Gail Simone in her 'feminist' reboot got rid of the rape, the mystical goddess link, and the chastity requirement. Her argument was basically why does Conan get to sleep with anything and everyone he wants to while his female counterpart has to sacrifice desire, love, and passion for her power? It is a fair point. So Simone's reboot of the character (the current incarnation) she has no such limits and is also bisexual.
Now, in probably a failing of my own understanding of storytelling, I quickly grew bored of new Sonja (despite the presence of the chainmail bikini). She had basically transformed into a Conan clone (to me). So I stopped reading years ago.
But doing my research for this chapter I learned some things. Who, for example, was Scáthach? The wiki had a convenient link. Scáthach, in Irish folklore she is the legendary Scottish warrior woman and martial arts teacher who trains the hero Cú Chulainn. Well that was interesting! Sonja's original creators linked her to Irish myth. Wait, Scáthach had a sister-rival named Aife? Who is Aife? Aife attacked her sister's home while Cú Chulainn was in training and engaged the hero in single combat. She broke his sword in the fighting, but he distracts her by telling her that her horse and chariot is about to go off a cliff. By this deception he takes her prisoner, and makes her swear an oath to sleep with him and bear him a son. Now the whole reason Cú Chulainn is training with Scáthach is so he can be worthy of his future wife, Emer. So, finishing his training, Cú Chulainn heads back to Ireland leaving a pregnant Aife behind. He tells her to send their son to Ireland when he is of age and also that his son is to tell no one who he is. Cú Chulainn ends up killing his son, only realizing who he was after his death.

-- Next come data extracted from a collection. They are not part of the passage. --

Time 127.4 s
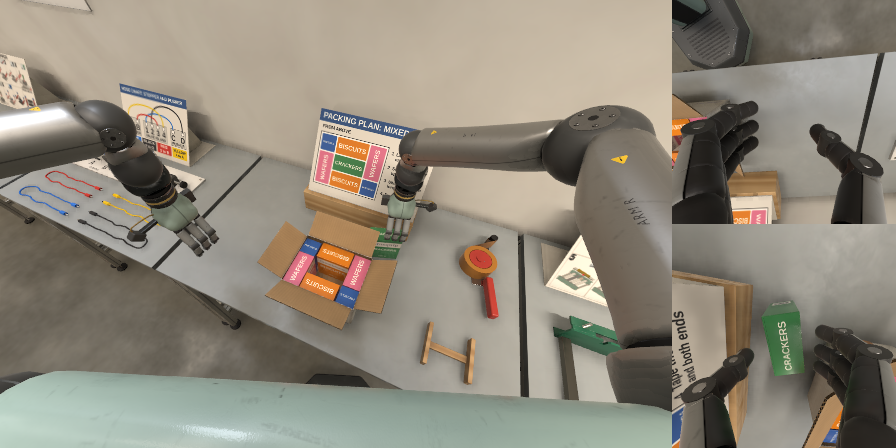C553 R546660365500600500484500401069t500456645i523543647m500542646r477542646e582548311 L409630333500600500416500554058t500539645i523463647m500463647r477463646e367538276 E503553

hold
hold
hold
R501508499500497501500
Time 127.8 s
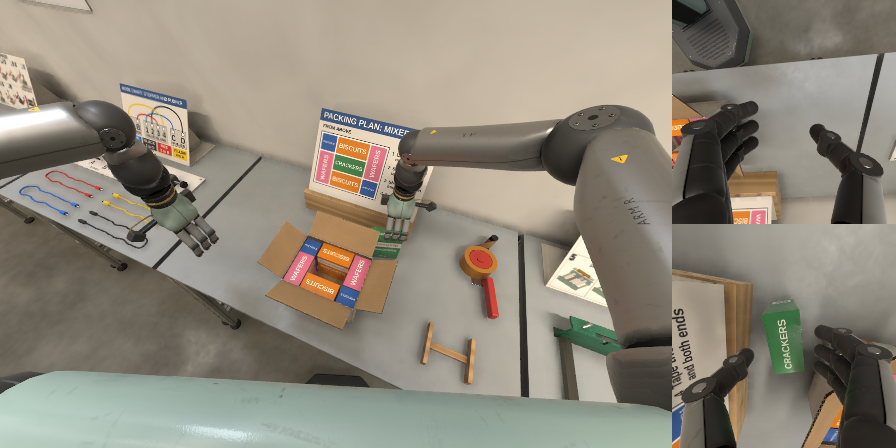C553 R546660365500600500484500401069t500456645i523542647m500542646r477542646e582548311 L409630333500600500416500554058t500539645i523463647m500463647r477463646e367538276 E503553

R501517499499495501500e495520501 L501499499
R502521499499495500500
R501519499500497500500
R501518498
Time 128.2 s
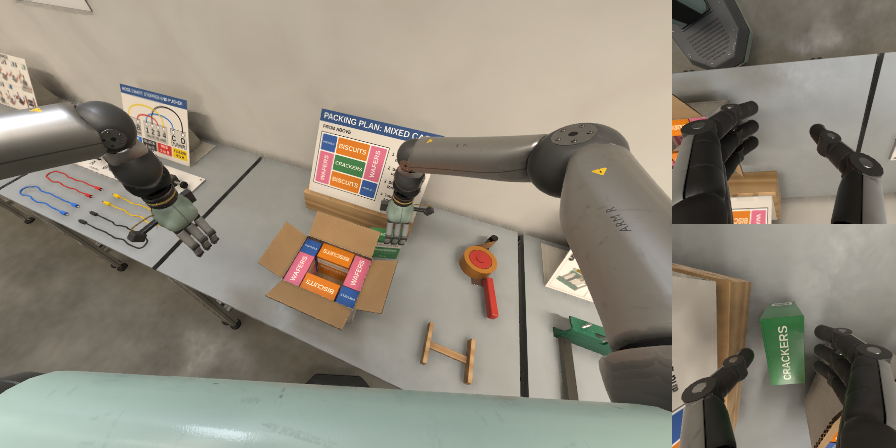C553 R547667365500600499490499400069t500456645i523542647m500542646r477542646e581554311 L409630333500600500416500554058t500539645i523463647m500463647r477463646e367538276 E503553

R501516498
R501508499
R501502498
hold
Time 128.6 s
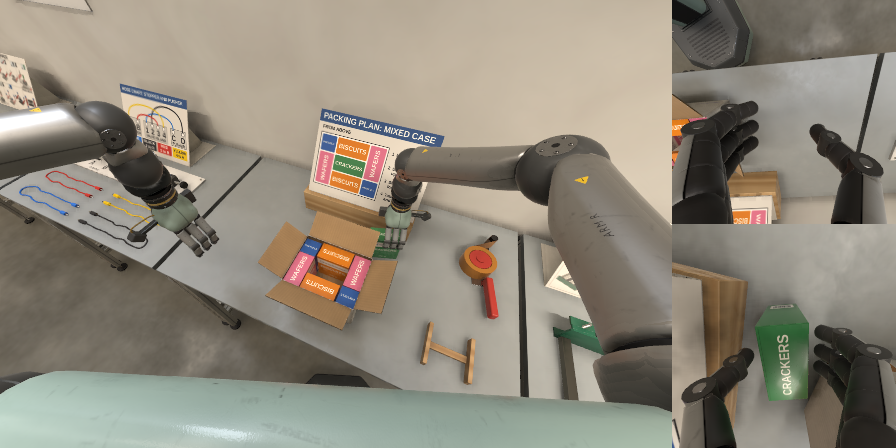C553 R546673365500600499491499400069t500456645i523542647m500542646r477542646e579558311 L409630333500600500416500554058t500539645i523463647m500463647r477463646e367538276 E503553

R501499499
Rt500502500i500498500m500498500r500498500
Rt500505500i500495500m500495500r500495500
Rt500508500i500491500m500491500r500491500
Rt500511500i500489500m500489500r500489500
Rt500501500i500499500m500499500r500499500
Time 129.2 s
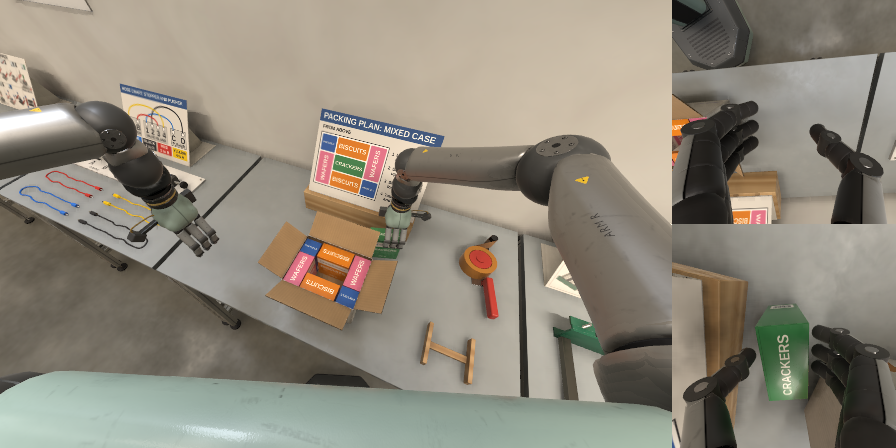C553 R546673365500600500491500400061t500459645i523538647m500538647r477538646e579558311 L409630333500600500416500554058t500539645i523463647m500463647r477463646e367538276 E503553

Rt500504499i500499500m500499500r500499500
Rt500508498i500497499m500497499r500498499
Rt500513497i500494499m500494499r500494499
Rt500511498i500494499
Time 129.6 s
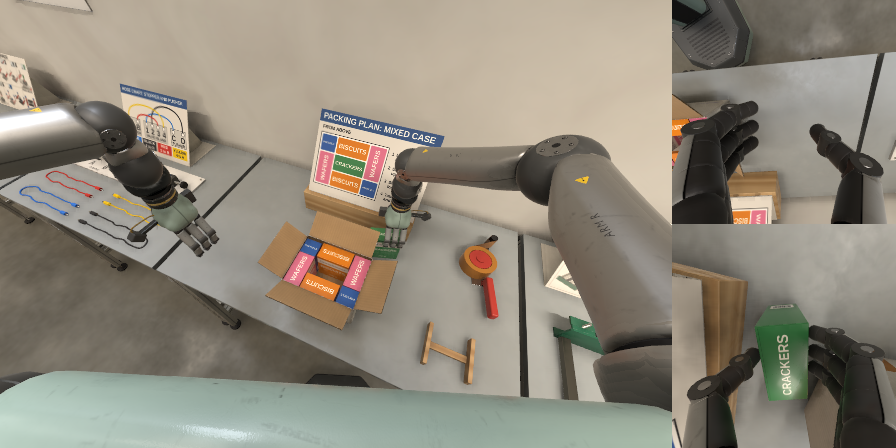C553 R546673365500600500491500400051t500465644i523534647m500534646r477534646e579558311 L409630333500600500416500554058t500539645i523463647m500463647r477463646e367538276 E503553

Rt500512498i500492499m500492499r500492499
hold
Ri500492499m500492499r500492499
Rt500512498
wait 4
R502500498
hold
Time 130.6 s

So, if you're keeping track, Aife is this mighty warrior goddess who, only through treachery, is forced (by oath) to sleep with and be impregnated by the hero. She is then left by him and then the same jerk kills their son because of the stupid rules he himself imposed.

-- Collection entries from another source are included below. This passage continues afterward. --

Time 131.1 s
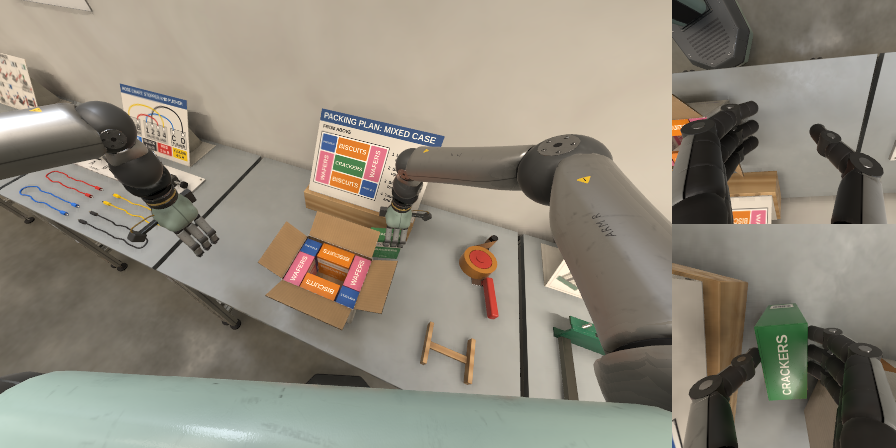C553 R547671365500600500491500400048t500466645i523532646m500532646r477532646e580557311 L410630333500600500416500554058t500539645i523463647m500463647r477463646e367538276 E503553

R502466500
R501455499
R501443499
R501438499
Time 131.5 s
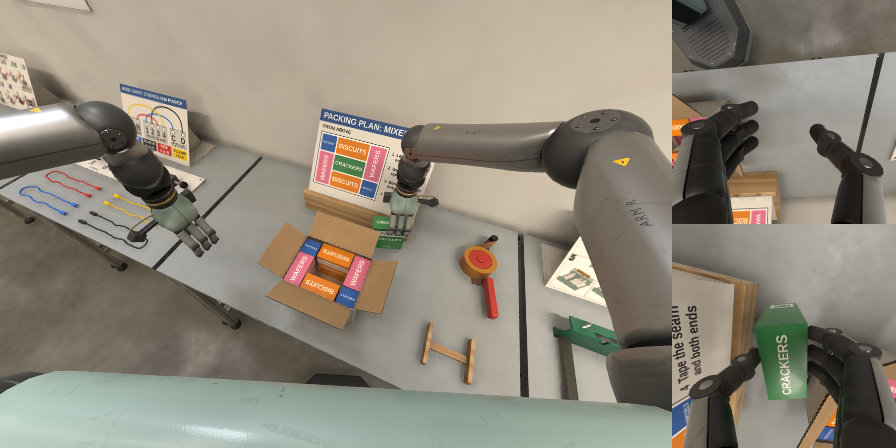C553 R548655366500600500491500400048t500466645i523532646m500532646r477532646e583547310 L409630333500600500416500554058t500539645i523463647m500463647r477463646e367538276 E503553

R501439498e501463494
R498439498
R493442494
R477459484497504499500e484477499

Reading this I sat back and thought, "Why did the creators use Scáthach as the source of Sonja's power? Aife CLEARLY would have an ax to grind against the world (or sword as the case may be). I suddenly imagined a Sonja who was a simple farm girl at heart, who had the good memories of her upbringing to balance against her trauma and now has to channel the raging power of a vengeful and wronged goddess inside her who wants to see the world burn to become the champion the Hyborian Age desperately needs. And I really wanted to read those tales! (with Mary Wilshire style art) This is where you say, anyone who has read this far, "You've got like 20 to 40 people reading your story, max between the two sites, and *you* think you know the direction someone should take an IP that has been around since the 70s? Give me a break, ha ha. :)
The point is I planned this Sonja reference as a joke, but through research it morphed, and I got an appreciation of who she was to me as a kid, who she is to her female fans, and how she is not as simple as I thought. It was all very interesting (to me anyway).